I did an exercise for my Quantum-Mechanics Lecture:
Let $\hbar$=2m=1. A particle in 1 dimension has $j(x)=2\ Im(\overline{\psi} (x) \ \psi'(x))$ and it's to show that there are superpositions $\psi (x) = a_1 e^{i k_1 x} + a_2 e^{i k_2 x}$, where $k_1, k_2 > 0$, of waves which propagate to the right at x=0 but j(0)<0.
You can show that by calculating j(0) which leads to a non positive semidefinite quadratic form in $a_1,\ a_2$.
(Remark: This superposition can not be normalized, but the exercise states that there are analogue waves which can.)
I have troubles understanding that. How can the wave (and therefore the probability of the particle to be at position x) propagate to the right when the current is negative? Maybe someone could explain me how to think about this?

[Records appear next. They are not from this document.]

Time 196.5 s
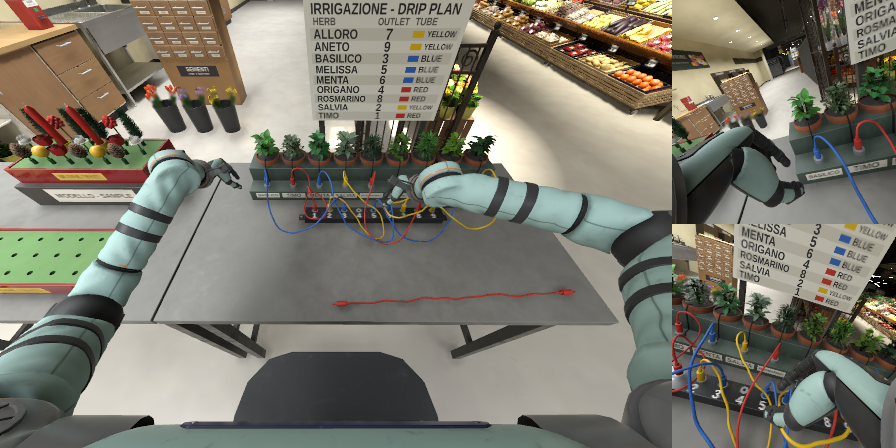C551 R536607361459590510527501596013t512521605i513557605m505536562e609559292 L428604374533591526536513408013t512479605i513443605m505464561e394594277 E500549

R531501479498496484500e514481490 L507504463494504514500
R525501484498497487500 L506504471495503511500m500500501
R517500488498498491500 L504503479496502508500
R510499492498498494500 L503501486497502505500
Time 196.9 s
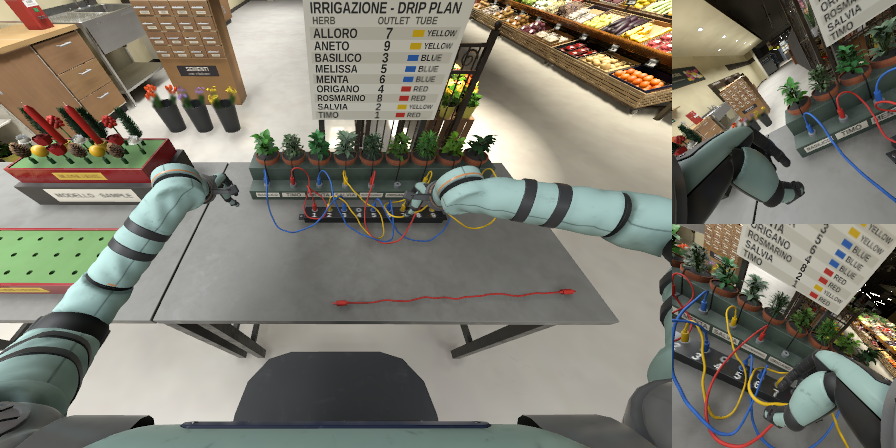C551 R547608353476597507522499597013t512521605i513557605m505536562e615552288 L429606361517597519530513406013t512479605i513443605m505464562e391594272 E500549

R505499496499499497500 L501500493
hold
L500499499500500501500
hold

Edit: The official solution of the exercise:
"With $\psi'=i(k_1 a_1 e^{i k_1 x} + k_2 a_2 e^{i k_2 x})$ is:
$\overline \psi(0) \psi'(0)=\sum_{i,j=1}^{2}i\ \overline{a}_i k_ja_j$ and
$j(0)=\sum_{i,j=1}^{2}(k_i + k_j) \overline{a}_i a_j$
This quadratic form in $a_1, a_2$ is not positive semi definite because the determinant is given by $-(k_1 – k_2)^2 < 0$"
Best Answer
To your question "How can the wave propagate to the right when the current is negative?" I will answer that your statement that "the wave propagates to the right" is not exactly correct: what you have to consider here is group velocity, not each individual phase velocity.
Since both plane waves propagate to the right with $k_1, k_2>0$, then you implicitly assume $\omega_1 \equiv \omega(k_1)>0$ and $\omega_2 \equiv \omega(k_2)>0$, but your problem gives no more information of the dispersion relation.
In order to have a better idea of what the flow of probability density is, you need to consider group velocity here given by $\dfrac{\Delta \omega}{\Delta k} = \dfrac{\omega_2-\omega_1}{k_2-k_1}$, which could indeed have any sign, depending on the dispersion relation.